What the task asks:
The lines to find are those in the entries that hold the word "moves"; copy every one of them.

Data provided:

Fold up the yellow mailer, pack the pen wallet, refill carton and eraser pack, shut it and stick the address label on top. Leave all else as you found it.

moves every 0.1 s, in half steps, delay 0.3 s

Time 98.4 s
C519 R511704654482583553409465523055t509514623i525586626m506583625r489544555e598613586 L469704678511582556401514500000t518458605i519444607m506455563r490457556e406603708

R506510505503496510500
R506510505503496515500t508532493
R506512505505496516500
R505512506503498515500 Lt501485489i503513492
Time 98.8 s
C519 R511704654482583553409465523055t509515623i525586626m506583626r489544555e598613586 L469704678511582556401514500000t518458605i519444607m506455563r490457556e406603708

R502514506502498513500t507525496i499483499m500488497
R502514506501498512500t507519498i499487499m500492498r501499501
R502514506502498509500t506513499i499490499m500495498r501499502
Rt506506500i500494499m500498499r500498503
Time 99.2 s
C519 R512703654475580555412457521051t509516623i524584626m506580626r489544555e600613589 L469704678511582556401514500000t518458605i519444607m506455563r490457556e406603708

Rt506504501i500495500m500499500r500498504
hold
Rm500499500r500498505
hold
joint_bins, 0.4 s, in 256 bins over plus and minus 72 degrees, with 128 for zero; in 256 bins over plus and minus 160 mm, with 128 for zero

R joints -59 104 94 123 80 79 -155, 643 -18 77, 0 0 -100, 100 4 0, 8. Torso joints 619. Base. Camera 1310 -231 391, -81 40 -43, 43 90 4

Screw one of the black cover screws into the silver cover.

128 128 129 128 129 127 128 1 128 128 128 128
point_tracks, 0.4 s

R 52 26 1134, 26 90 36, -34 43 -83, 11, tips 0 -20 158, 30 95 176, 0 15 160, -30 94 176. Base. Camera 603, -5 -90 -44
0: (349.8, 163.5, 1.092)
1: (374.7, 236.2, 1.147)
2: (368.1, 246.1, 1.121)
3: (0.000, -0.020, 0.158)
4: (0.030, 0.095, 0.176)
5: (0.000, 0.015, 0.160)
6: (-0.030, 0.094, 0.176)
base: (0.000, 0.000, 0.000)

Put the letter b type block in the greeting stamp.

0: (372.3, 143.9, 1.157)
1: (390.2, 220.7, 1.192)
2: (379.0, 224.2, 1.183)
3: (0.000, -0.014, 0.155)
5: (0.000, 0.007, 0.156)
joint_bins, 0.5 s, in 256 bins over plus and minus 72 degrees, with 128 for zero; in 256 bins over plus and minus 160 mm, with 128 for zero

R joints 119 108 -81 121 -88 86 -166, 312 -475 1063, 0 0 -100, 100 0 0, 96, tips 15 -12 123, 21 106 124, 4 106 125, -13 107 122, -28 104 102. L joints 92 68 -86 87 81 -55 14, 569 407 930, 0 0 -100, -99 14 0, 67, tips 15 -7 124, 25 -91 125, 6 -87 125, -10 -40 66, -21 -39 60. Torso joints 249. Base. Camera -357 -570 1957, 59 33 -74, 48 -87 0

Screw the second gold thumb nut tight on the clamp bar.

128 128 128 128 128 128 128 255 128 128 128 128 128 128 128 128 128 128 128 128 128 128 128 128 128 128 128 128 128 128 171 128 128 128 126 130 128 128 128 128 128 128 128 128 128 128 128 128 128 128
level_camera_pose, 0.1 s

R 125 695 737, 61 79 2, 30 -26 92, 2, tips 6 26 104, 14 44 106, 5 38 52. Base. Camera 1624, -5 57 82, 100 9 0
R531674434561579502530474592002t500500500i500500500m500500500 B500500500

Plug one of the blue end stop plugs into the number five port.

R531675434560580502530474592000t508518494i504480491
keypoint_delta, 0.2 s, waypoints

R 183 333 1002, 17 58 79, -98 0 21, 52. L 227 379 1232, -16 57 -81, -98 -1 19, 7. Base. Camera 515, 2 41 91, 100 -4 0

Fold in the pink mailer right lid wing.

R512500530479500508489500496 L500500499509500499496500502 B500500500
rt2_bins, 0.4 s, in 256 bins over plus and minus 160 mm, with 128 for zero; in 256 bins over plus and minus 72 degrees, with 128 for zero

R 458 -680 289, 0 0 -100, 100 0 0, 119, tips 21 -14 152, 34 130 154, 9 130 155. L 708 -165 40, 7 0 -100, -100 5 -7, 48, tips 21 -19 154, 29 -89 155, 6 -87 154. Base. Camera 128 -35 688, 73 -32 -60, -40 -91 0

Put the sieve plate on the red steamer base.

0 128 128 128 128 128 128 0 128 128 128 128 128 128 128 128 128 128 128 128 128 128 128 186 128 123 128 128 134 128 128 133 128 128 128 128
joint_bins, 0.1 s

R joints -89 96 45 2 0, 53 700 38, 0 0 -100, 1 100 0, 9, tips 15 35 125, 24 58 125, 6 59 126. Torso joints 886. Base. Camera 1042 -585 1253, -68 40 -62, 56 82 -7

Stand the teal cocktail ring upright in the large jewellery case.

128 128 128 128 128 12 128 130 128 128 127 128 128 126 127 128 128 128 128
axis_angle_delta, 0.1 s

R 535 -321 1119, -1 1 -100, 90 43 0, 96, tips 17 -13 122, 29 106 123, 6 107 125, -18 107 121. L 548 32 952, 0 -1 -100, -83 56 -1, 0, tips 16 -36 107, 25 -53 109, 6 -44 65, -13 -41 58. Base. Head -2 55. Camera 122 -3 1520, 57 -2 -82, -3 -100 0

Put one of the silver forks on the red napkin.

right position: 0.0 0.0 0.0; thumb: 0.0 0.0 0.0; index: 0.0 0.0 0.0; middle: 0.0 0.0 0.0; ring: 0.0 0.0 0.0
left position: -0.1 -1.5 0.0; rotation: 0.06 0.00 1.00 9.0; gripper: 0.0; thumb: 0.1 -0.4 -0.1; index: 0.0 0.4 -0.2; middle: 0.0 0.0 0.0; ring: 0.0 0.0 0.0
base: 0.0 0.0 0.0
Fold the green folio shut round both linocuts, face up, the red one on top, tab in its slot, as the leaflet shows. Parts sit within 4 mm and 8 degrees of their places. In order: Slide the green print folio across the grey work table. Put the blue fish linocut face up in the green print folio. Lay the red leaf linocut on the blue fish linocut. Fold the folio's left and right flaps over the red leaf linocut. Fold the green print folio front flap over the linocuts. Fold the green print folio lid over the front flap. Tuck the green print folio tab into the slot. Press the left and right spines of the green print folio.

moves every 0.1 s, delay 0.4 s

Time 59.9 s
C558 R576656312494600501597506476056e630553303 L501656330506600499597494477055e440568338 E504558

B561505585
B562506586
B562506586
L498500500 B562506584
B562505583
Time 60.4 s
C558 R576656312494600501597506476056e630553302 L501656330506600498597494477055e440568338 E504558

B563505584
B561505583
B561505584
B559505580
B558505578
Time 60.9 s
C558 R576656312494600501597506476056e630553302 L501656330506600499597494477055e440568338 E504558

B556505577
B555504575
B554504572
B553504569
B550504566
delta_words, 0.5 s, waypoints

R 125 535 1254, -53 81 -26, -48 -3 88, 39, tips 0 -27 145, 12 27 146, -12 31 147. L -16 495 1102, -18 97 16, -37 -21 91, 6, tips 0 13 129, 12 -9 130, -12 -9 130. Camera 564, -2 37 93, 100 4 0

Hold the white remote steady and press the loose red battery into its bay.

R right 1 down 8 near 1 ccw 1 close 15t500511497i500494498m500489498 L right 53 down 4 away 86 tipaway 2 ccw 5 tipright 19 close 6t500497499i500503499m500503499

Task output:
moves every 0.1 s, in half steps, delay 0.3 s
moves every 0.1 s, delay 0.4 s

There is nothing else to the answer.